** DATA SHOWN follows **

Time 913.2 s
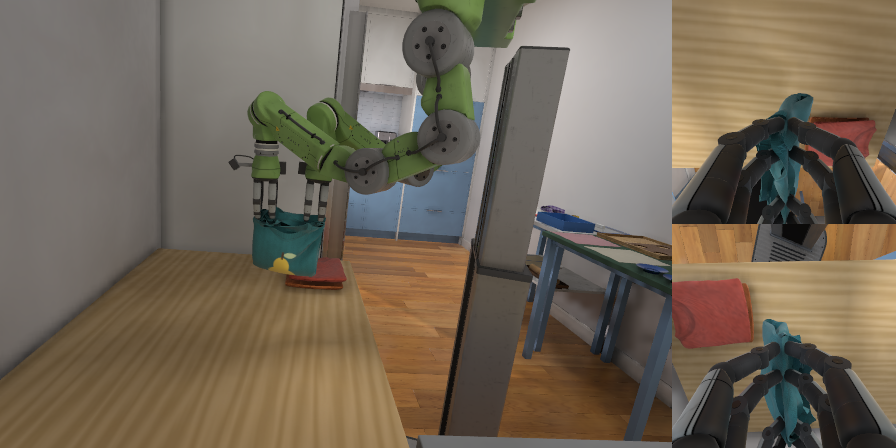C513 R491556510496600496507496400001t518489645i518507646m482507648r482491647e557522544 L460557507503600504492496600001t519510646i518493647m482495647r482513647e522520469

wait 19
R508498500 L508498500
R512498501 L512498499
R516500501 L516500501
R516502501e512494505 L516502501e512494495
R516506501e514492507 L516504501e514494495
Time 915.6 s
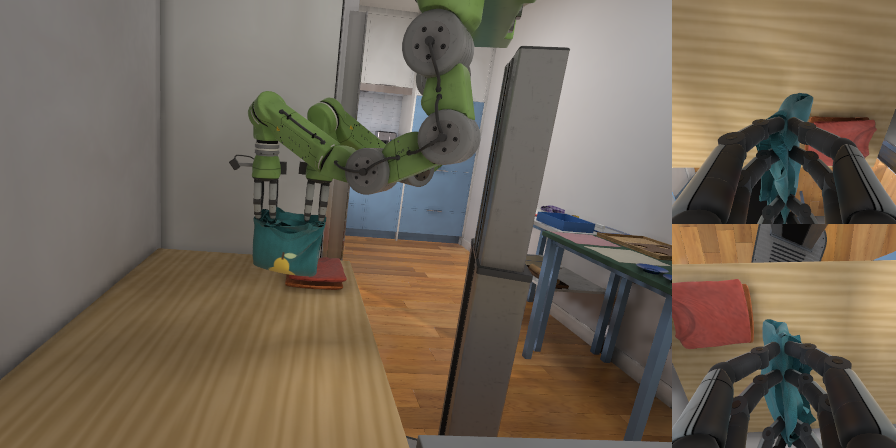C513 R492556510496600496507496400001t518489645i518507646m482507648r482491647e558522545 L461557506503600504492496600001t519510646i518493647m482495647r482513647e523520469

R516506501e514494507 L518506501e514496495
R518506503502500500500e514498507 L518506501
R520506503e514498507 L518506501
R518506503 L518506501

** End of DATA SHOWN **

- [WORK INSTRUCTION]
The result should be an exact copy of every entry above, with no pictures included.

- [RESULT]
Time 913.2 s
C513 R491556510496600496507496400001t518489645i518507646m482507648r482491647e557522544 L460557507503600504492496600001t519510646i518493647m482495647r482513647e522520469

wait 19
R508498500 L508498500
R512498501 L512498499
R516500501 L516500501
R516502501e512494505 L516502501e512494495
R516506501e514492507 L516504501e514494495
Time 915.6 s
C513 R492556510496600496507496400001t518489645i518507646m482507648r482491647e558522545 L461557506503600504492496600001t519510646i518493647m482495647r482513647e523520469

R516506501e514494507 L518506501e514496495
R518506503502500500500e514498507 L518506501
R520506503e514498507 L518506501
R518506503 L518506501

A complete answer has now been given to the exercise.